Typically individual DML (Insert, Update, Delete) statements are performed in an autocommit transaction - they are committed as soon as the statement successfully completes. Which means there's no opportunity to roll back the database to the state prior to the statement having been run in cases like yours. When something goes wrong, the only restoration option available is to reconstruct the data from a backup (providing one exists). In MySQL, autocommit is on by default for InnoDB - MyISAM doesn't support transactions. It can be disabled by using:
SET autocommit = 0
An explicit transaction is when statement(s) are wrapped within an explicitly defined transaction code block - for MySQL, that's START TRANSACTION. It also requires an explicitly made COMMIT or ROLLBACK statement at the end of the transaction. Nested transactions is beyond the scope of this topic.
Implicit transactions are slightly different from explicit ones. Implicit transactions do not require explicity defining a transaction. However, like explicit transactions they require a COMMIT or ROLLBACK statement to be supplied.
Conclusion
Explicit transactions are the most ideal solution - they require a statement, COMMIT or ROLLBACK, to finalize the transaction, and what is happening is clearly stated for others to read should there be a need. Implicit transactions are OK if working with the database interactively, but COMMIT statements should only be specified once results have been tested & thoroughly determined to be valid.
That means you should use:
SET autocommit = 0;
START TRANSACTION;
UPDATE ...;
...and only use COMMIT; when the results are correct.
That said, UPDATE and DELETE statements typically only return the number of rows affected, not specific details. Convert such statements into SELECT statements & review the results to ensure correctness prior to attempting the UPDATE/DELETE statement.
Addendum
DDL (Data Definition Language) statements are automatically committed - they do not require a COMMIT statement. IE: Table, index, stored procedure, database, and view creation or alteration statements.

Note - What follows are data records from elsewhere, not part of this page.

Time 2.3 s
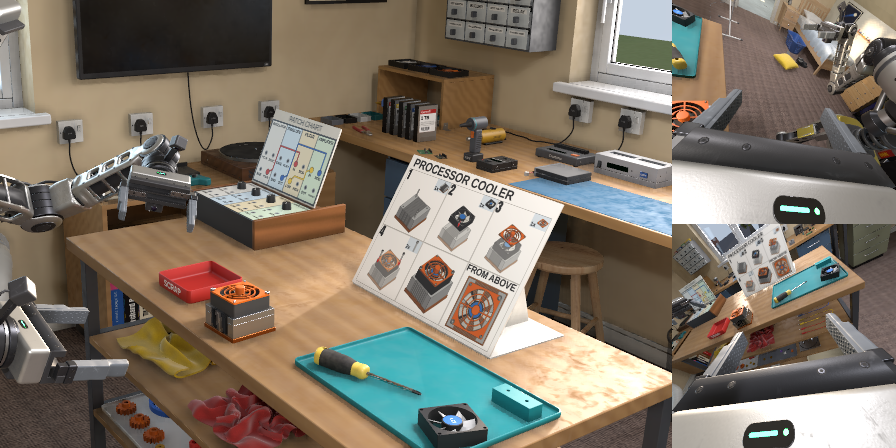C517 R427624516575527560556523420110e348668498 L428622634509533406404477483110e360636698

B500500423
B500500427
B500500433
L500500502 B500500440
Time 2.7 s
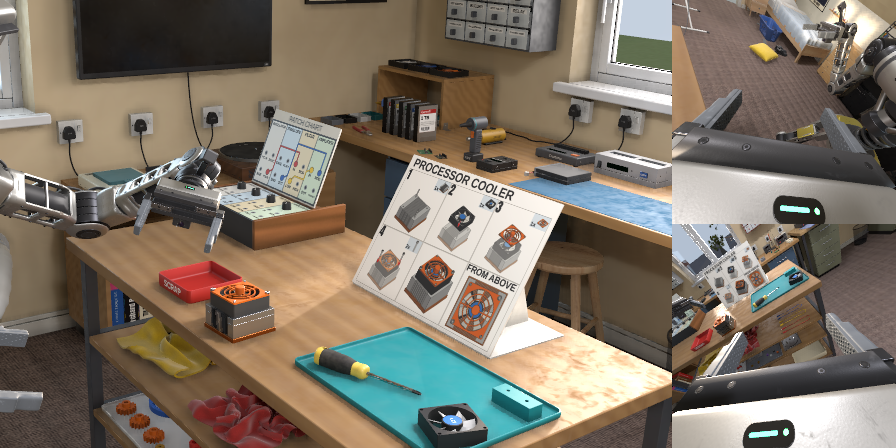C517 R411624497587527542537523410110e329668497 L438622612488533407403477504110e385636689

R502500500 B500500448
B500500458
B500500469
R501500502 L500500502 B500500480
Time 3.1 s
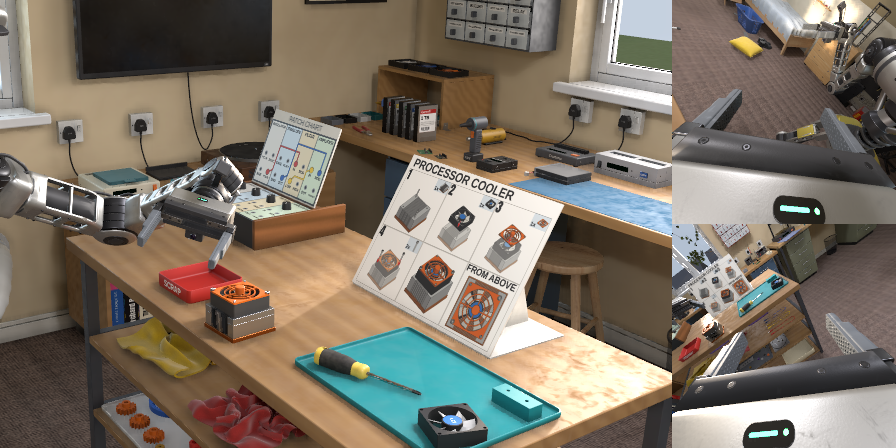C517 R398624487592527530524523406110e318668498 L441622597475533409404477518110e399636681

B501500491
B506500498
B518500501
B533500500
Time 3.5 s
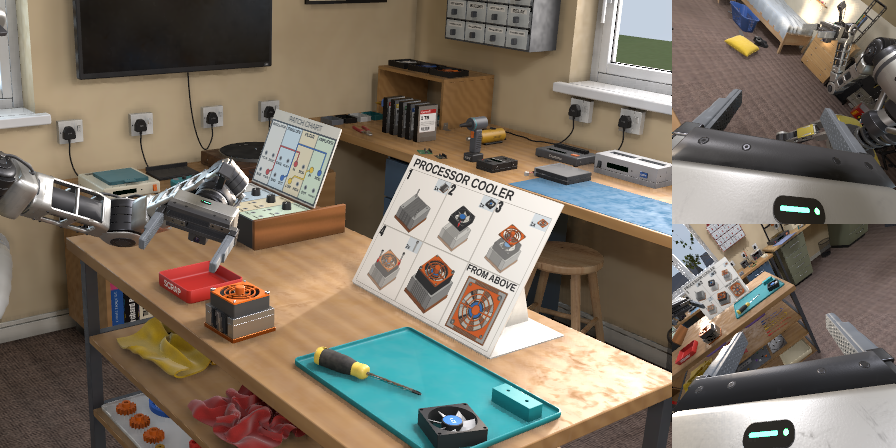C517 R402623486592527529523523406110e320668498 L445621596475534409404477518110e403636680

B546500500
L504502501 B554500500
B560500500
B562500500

Sorry man, but the chances of restoring an overwritten MySQL database are usually close to zero. Different from deleting a file, overwriting a record actually and physically overwrites the existing data in most cases.
To be prepared if anything comes up here, you should stop your MySQL server, and make a copy of the physical directory containing the database so nothing can get overwritten further: A simple copy+paste of the data folder to a different location should do.
But don't get your hopes up - I think there's nothing that can be done really.
You may want to set up a frequent database backup for the future. There are many solutions around; one of the simplest, most reliable and easiest to automate (using at or cron in Linux, or the task scheduler in Windows) is MySQL's own mysqldump.
Sorry to say that, but there is no way to restore the old field values without a backup.
Don't shoot the messenger...
Do you have binlogs enabled? You can recover by accessing the binlogs.